А у Чехова в этот день была повышенная температура, он сидел с красными пятнами на щеках и, наклоня голову, тщательно протирал пенсне. Долго молчал, наконец, вздохнув, сказал тихо и смущенно:
— Там — опечатки…
Мария Павловна Чехова:
В апреле 1899 года, когда наступила весна, Антон Павлович приехал в Москву и остановился в моей квартире на углу М. Дмитровки и Успенского переулка. <…>
Как-то днем, когда у Антона Павловича в гостях было несколько знакомых, среди них артисты А. Л. Вишневский и А. И. Сумбатов-Южин, раздался звонок. Я пошла открывать. И вдруг вижу небольшого роста старичка в легком пальто. Я обомлела — передо мной стоял Лев Николаевич Толстой. Я его узнала сразу же, только по портрету Репина он представлялся мне человеком крупным, высокого роста.
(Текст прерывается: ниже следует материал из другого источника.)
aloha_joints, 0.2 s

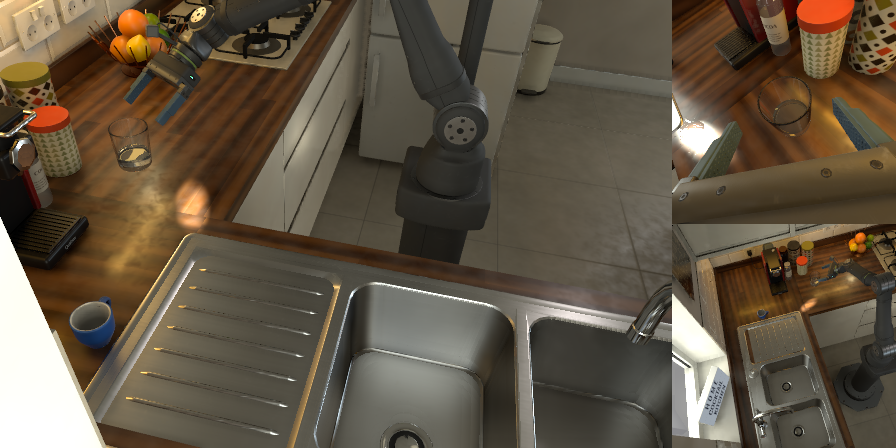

— Ох, Лев Николаевич… это вы?! — смущенно встретила я его.
Он ласково ответил:
— А это сестра Чехова. Мария Павловна?
Он вошел в прихожую. Я хотела взять его пальто, но Лев Николаевич отстранил мою руку.
— Нет, нет, я сам.
Я повела Льва Николаевича в кабинет к брату. С порога я не удержалась многозначительно сказать:
— Антоша, знаешь, кто к нам пришел?!
В кабинете брата в это время шел громкий разговор. Вишневский всегда имел обыкновение громко говорить, чуть не кричать. Брат был смущен обстановкой, в которой ему пришлось принимать Л. Н. Толстого.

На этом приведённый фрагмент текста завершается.